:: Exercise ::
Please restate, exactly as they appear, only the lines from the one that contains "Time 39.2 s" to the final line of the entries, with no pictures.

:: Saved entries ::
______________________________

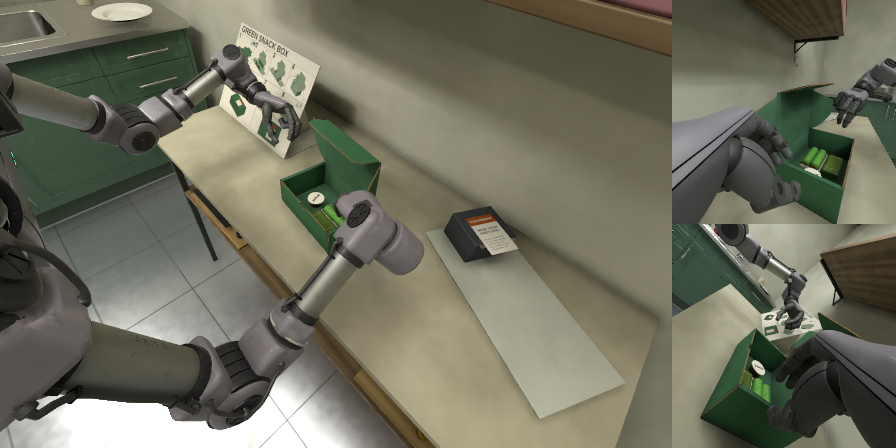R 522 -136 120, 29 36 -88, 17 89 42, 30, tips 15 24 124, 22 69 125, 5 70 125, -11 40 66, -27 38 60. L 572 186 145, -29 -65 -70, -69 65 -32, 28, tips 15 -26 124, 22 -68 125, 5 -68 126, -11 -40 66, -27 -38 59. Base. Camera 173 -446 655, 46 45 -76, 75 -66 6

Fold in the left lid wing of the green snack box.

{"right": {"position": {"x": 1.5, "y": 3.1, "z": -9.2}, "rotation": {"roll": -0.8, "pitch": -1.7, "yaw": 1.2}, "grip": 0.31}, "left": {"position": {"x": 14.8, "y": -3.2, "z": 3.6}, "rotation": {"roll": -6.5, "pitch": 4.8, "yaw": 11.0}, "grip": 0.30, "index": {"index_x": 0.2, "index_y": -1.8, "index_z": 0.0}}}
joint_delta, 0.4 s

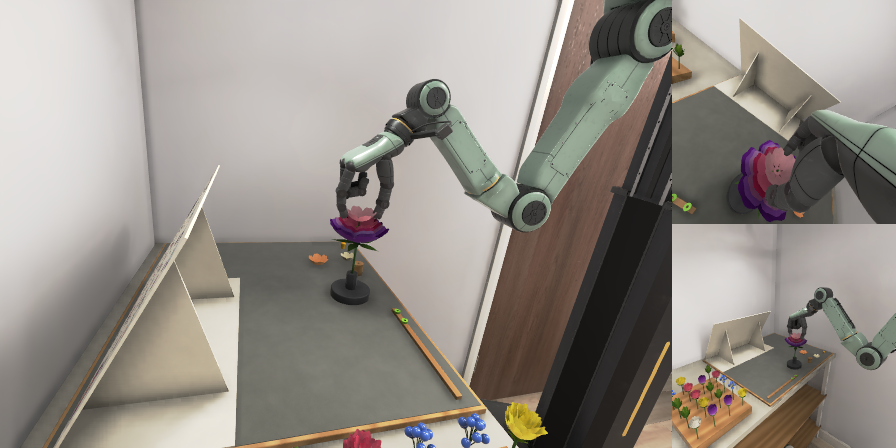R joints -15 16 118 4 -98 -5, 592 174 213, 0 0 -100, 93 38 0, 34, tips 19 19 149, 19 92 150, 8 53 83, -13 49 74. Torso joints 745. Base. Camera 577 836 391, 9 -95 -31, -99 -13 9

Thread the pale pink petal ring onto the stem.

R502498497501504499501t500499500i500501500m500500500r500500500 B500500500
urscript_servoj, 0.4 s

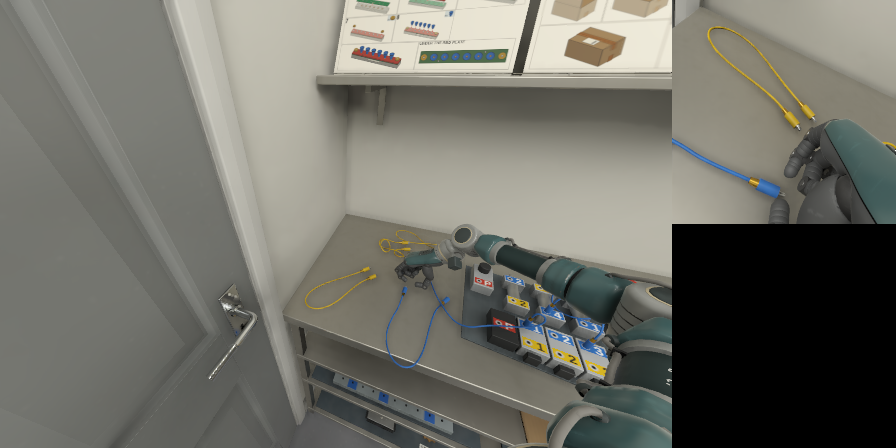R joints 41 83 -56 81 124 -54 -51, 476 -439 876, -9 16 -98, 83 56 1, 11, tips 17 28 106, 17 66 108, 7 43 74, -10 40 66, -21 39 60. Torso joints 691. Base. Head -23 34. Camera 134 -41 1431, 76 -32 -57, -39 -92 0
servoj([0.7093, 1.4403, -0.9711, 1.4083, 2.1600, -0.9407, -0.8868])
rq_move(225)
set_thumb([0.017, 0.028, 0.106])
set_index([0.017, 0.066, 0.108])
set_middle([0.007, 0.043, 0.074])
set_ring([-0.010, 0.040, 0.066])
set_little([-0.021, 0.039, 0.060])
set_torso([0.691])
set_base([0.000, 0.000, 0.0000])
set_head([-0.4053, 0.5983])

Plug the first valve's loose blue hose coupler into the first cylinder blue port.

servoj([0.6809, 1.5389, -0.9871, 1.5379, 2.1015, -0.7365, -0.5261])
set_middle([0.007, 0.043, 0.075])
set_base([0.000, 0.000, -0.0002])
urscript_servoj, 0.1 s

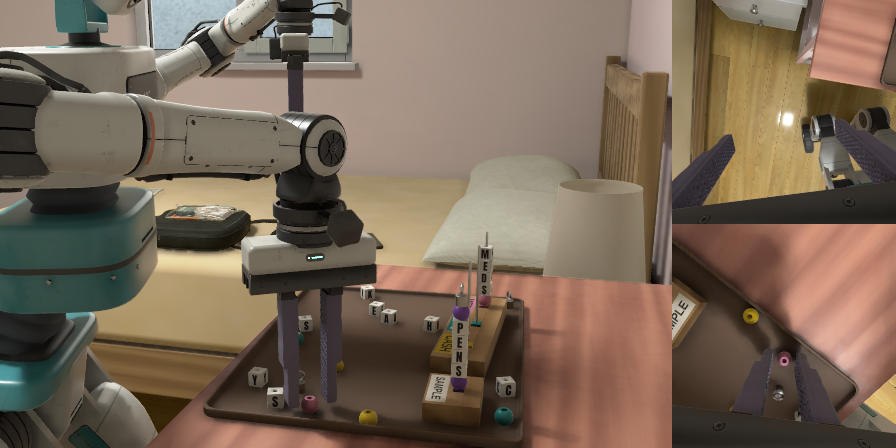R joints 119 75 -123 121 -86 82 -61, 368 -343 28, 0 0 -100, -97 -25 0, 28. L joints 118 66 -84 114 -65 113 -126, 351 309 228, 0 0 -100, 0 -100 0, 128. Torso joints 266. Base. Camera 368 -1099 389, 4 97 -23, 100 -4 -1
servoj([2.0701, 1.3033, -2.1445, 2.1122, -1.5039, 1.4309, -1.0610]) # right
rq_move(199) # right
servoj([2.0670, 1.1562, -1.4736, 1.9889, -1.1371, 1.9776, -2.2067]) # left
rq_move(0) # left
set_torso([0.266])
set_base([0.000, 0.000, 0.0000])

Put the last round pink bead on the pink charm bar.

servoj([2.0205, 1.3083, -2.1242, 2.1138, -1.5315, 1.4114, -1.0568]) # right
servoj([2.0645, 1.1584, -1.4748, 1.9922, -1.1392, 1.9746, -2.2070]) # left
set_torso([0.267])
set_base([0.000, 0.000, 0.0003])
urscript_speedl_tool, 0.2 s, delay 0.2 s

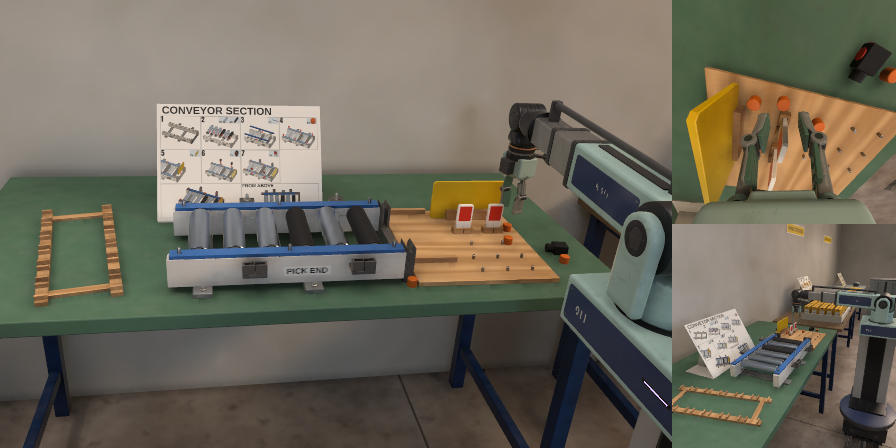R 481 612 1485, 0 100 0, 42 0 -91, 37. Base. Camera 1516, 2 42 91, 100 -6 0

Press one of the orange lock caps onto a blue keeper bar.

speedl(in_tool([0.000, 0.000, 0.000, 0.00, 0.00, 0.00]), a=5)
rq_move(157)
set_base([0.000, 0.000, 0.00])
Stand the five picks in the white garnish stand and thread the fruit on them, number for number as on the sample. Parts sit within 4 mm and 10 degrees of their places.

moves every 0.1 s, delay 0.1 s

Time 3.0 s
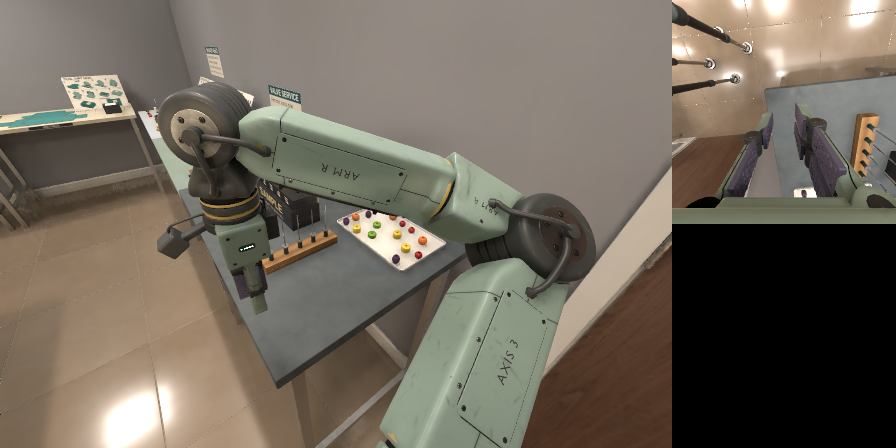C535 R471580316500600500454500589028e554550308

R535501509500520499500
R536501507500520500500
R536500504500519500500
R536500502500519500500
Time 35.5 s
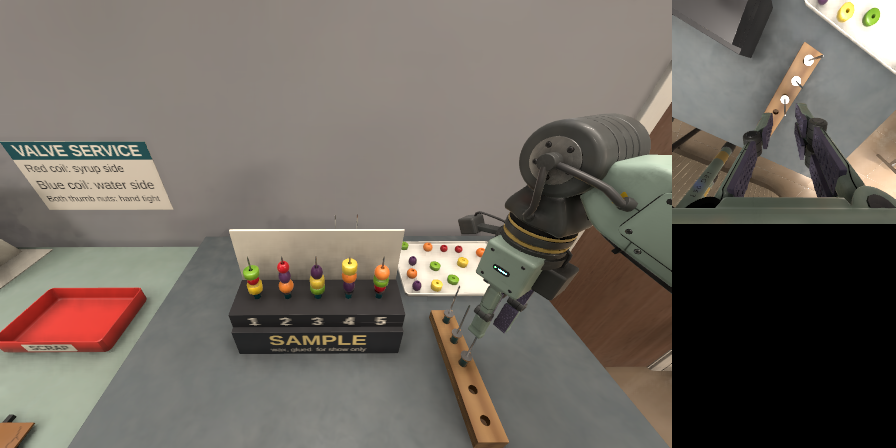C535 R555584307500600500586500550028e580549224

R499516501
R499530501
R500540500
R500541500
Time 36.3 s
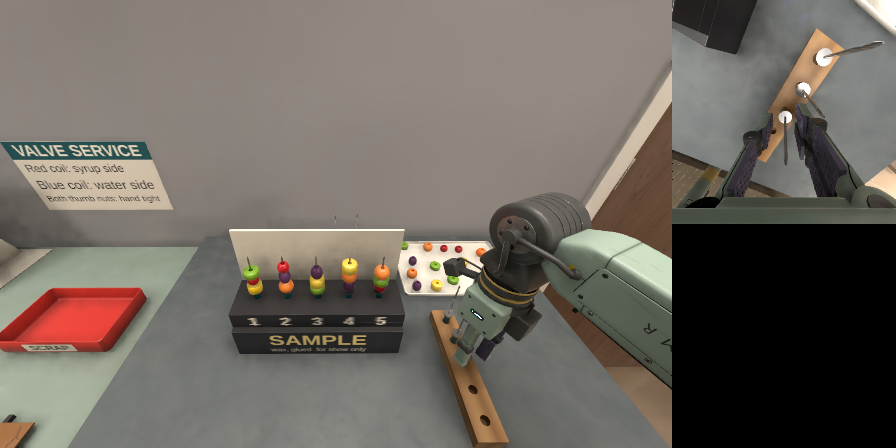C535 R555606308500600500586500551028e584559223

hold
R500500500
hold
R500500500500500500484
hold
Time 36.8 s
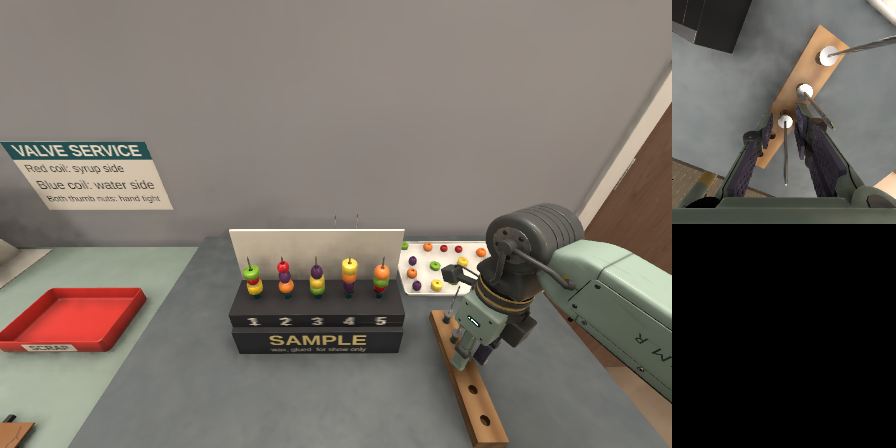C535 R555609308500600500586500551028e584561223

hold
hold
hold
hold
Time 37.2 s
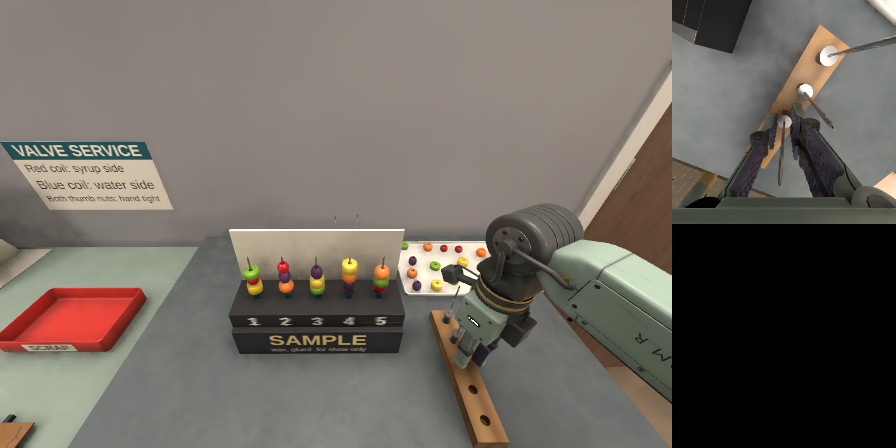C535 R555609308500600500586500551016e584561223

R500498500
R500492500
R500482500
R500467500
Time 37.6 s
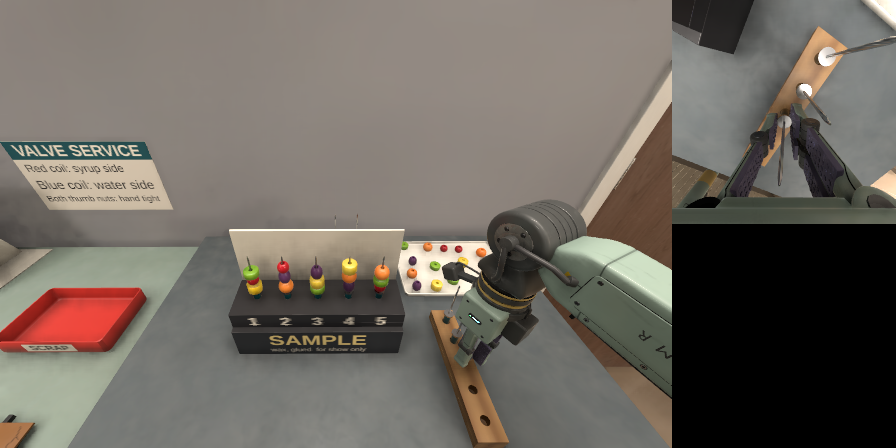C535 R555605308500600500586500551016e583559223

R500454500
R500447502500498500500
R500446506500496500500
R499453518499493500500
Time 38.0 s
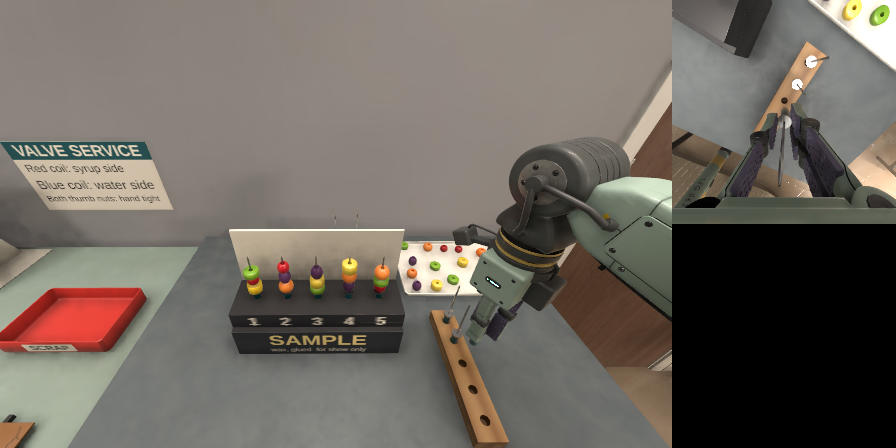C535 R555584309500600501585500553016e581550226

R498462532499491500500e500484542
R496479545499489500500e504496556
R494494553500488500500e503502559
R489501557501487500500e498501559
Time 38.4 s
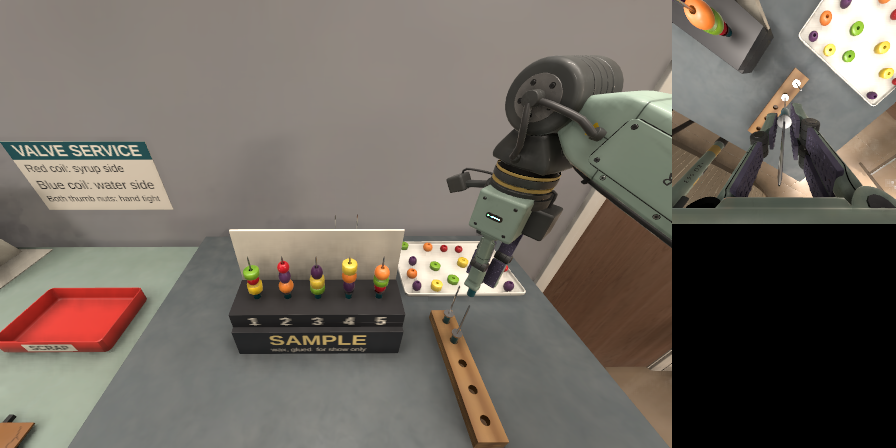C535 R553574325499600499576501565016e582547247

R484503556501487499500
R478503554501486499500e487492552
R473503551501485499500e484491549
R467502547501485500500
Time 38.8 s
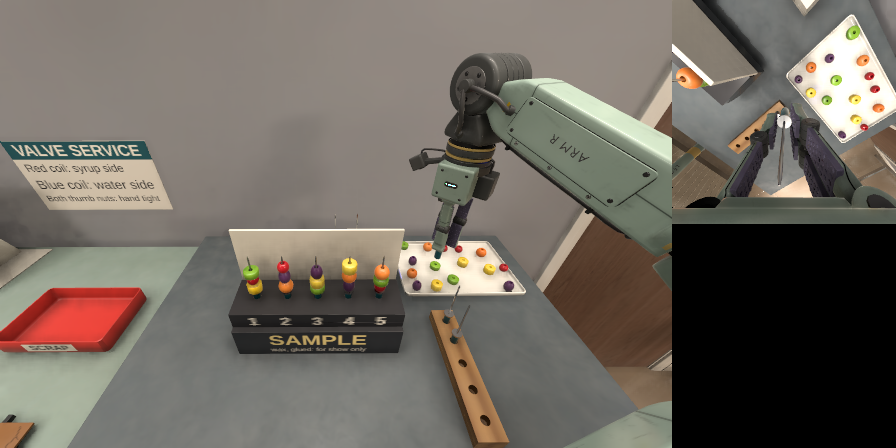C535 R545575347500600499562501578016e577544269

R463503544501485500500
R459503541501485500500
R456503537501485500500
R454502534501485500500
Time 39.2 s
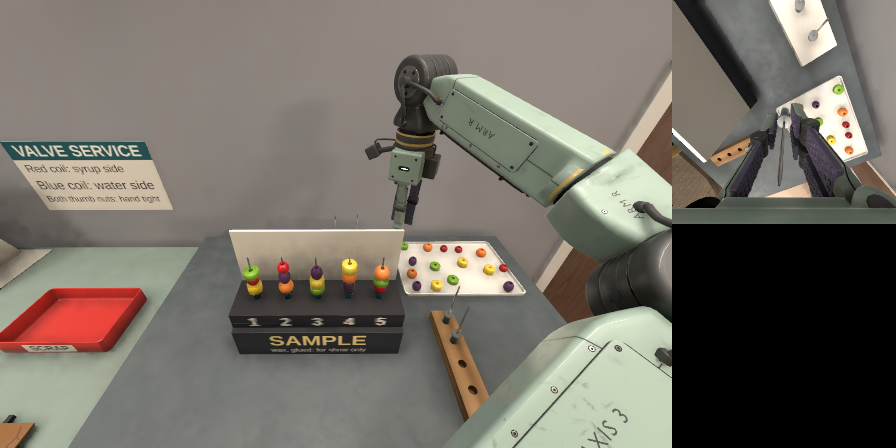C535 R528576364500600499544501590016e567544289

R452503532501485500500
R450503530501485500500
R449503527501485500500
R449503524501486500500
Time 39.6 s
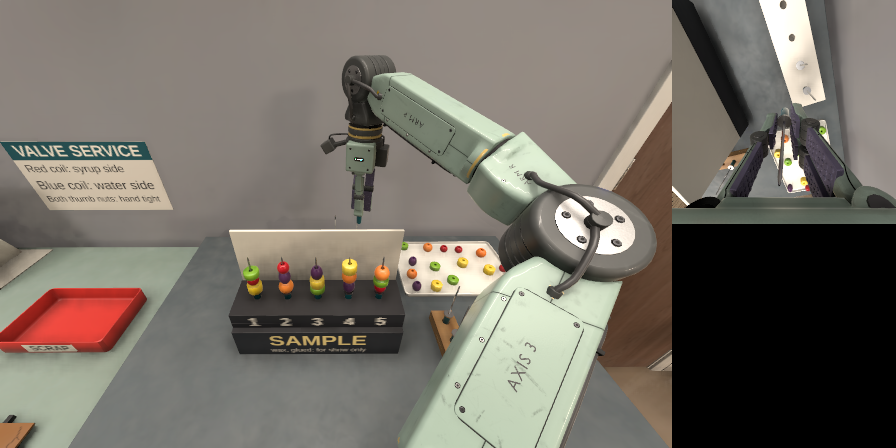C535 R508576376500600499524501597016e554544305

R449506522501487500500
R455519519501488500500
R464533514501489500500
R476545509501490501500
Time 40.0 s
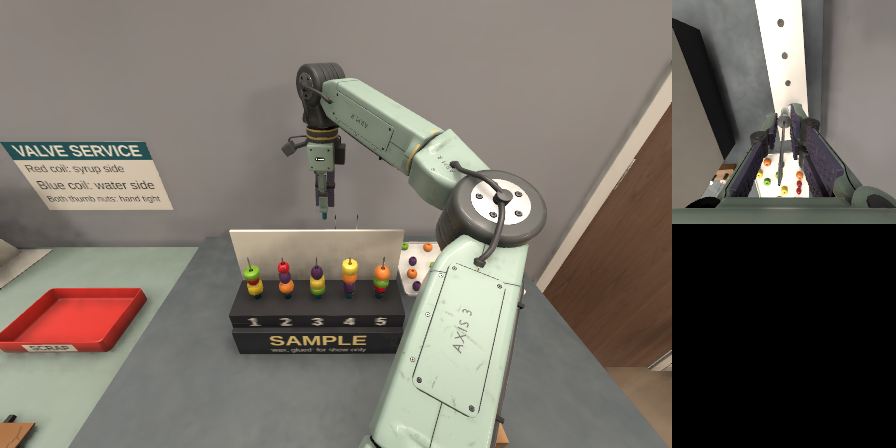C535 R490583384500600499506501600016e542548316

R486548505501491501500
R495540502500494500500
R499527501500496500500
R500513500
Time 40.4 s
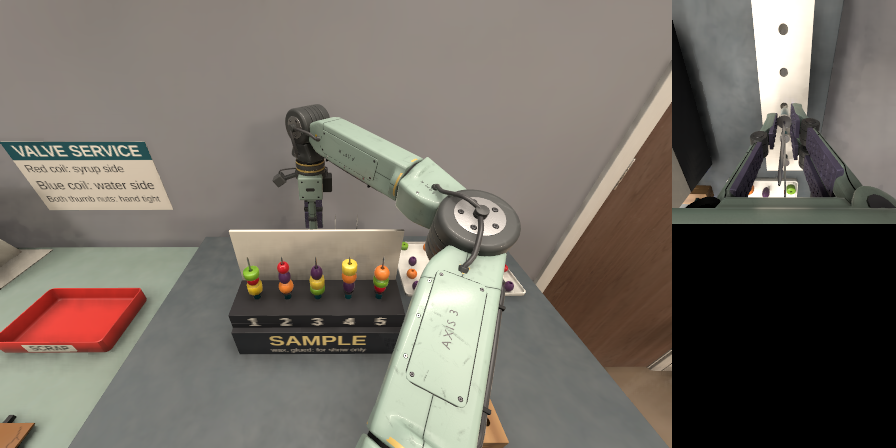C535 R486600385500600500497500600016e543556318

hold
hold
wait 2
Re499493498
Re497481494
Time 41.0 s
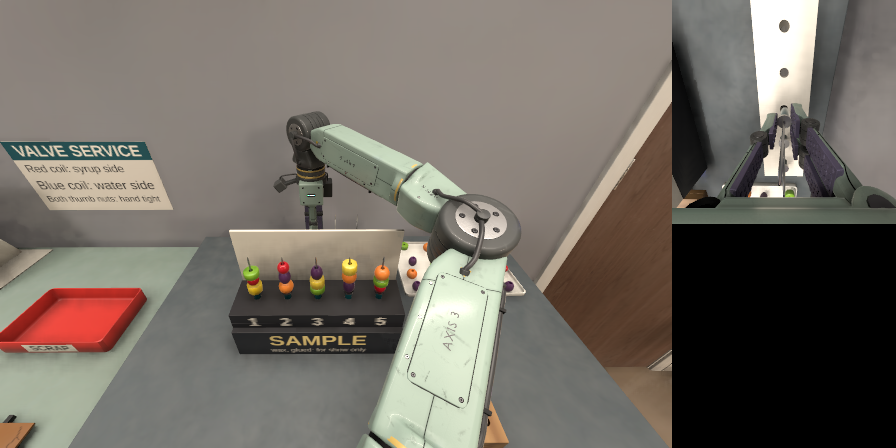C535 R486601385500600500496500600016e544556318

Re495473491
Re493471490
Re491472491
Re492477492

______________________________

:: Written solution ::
Time 39.2 s
C535 R528576364500600499544501590016e567544289

R452503532501485500500
R450503530501485500500
R449503527501485500500
R449503524501486500500
Time 39.6 s
C535 R508576376500600499524501597016e554544305

R449506522501487500500
R455519519501488500500
R464533514501489500500
R476545509501490501500
Time 40.0 s
C535 R490583384500600499506501600016e542548316

R486548505501491501500
R495540502500494500500
R499527501500496500500
R500513500
Time 40.4 s
C535 R486600385500600500497500600016e543556318

hold
hold
wait 2
Re499493498
Re497481494
Time 41.0 s
C535 R486601385500600500496500600016e544556318

Re495473491
Re493471490
Re491472491
Re492477492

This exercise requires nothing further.